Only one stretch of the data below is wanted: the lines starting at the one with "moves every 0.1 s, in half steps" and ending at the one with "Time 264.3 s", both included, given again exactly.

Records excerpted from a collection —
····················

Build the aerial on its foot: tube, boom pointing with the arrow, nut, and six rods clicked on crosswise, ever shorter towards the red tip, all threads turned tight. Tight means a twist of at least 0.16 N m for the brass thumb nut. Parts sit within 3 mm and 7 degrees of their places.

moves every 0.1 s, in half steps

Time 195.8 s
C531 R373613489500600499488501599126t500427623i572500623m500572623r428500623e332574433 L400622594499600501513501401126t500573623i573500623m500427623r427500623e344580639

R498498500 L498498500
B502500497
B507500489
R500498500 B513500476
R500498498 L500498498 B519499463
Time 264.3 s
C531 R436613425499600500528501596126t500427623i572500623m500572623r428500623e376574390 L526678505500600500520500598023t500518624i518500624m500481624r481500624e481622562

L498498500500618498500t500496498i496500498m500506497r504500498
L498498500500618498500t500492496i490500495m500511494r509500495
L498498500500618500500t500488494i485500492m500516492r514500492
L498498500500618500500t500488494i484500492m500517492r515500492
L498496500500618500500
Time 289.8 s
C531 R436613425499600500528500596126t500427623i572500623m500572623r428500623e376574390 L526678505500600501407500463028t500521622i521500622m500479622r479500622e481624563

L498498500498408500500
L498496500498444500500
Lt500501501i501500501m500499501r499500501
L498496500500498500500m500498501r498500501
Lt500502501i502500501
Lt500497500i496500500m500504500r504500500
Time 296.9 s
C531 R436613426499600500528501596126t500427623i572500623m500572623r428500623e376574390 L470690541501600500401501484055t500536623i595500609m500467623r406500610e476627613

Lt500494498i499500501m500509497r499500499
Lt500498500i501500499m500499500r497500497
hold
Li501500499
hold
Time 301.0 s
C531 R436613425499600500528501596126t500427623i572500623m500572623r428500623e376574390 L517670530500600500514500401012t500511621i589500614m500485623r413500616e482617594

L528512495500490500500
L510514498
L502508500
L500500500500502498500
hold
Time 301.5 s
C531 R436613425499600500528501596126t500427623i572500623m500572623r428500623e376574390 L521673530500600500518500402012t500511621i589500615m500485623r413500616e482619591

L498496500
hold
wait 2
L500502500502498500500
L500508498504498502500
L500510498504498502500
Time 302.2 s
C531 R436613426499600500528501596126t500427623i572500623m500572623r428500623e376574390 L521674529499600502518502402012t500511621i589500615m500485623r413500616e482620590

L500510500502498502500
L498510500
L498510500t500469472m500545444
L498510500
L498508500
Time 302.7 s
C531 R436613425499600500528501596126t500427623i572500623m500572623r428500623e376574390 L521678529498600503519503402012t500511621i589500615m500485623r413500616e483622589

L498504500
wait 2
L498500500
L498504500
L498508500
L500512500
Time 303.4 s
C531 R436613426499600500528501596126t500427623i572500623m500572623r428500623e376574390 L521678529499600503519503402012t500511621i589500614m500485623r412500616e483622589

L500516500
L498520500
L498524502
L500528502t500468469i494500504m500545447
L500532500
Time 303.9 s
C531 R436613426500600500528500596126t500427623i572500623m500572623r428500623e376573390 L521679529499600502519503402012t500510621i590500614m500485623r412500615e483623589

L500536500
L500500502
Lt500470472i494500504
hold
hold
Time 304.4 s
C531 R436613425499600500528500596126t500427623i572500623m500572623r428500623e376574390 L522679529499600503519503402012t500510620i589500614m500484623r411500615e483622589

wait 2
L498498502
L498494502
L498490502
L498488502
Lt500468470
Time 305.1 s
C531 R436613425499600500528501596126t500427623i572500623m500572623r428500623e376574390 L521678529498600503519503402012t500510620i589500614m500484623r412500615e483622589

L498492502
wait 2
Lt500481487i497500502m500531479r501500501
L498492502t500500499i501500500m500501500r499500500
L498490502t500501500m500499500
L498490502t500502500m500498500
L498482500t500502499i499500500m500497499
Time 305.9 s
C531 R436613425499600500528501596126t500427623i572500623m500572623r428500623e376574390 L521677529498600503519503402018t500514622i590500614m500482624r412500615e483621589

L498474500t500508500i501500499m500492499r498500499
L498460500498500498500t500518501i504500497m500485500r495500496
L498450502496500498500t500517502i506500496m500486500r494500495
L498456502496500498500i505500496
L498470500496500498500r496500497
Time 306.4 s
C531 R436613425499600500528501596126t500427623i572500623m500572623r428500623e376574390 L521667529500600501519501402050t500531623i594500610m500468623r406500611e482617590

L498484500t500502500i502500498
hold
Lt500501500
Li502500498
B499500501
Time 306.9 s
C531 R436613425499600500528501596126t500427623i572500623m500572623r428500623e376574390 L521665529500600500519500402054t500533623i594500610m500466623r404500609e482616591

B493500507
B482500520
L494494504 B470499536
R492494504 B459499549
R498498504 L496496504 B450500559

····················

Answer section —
moves every 0.1 s, in half steps

Time 195.8 s
C531 R373613489500600499488501599126t500427623i572500623m500572623r428500623e332574433 L400622594499600501513501401126t500573623i573500623m500427623r427500623e344580639

R498498500 L498498500
B502500497
B507500489
R500498500 B513500476
R500498498 L500498498 B519499463
Time 264.3 s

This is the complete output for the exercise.